Background: Cyan-containing compounds are of great interest as potential anticancer agents. Terpenoids can severe as a natural matrix for the development of promising derivatives with antitumor activity.

Methods: The 2-cyanoethoxy methyl dihydroquinopimarate derivatives (5-9) were synthesized by the reaction of the intermediates (1-4) with acrylonitrile in the presence of alkali (30% KOH solution) using triethylbenzylammonium chloride. The cytotoxicity evaluation was carried out according to the National Cancer Institute (NCI) Protocol, while apoptosis was studied by flow cytometric analysis of Annexin V and 7-aminoactinomycin D staining and cell cycle was analyzed using the method of propidium iodide staining.

Results: Synthesis of new dihydroquinopimaric acid derivatives with nitrile groups was carried out.
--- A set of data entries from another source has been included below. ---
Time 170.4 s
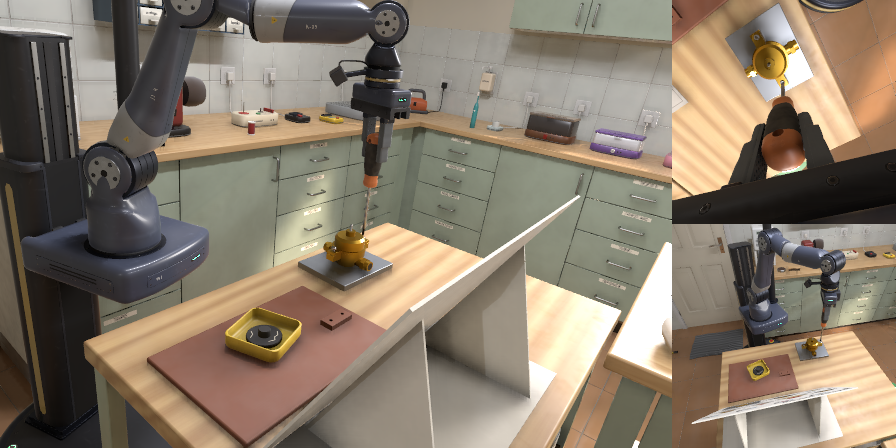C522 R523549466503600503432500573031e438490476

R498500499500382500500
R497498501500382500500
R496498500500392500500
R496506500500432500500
The obtained cyanoethyl derivatives were converted into tetrazole, amine, oxadiazole and amidoxime analogs. The primary screening for antitumor activity showed the highest cytotoxic potency of the cyanoethyl-substituted compounds. The introduction of cyanoethyl groups at C-1, C-4 and C-1, C-4, C-20 positions of dihydroquinopimaric acid methyl ester provided antiproliferative effect towards the Jurkat, K562, U937, and HeLa tumor cell cultures (CC50=0.045-0.154μM). These nitrile derivatives are effective inducers of tumor cell apoptosis affecting the S and G2 phases of the cell cycle in a dose-dependent manner.

Conclusion: The cyanoethyl analogs of dihydroquinopimaric acid reported herein are apoptosis inducers and cytotoxic agents. These findings will be useful for the further design of more potent cytotoxic agents based on natural terpenes.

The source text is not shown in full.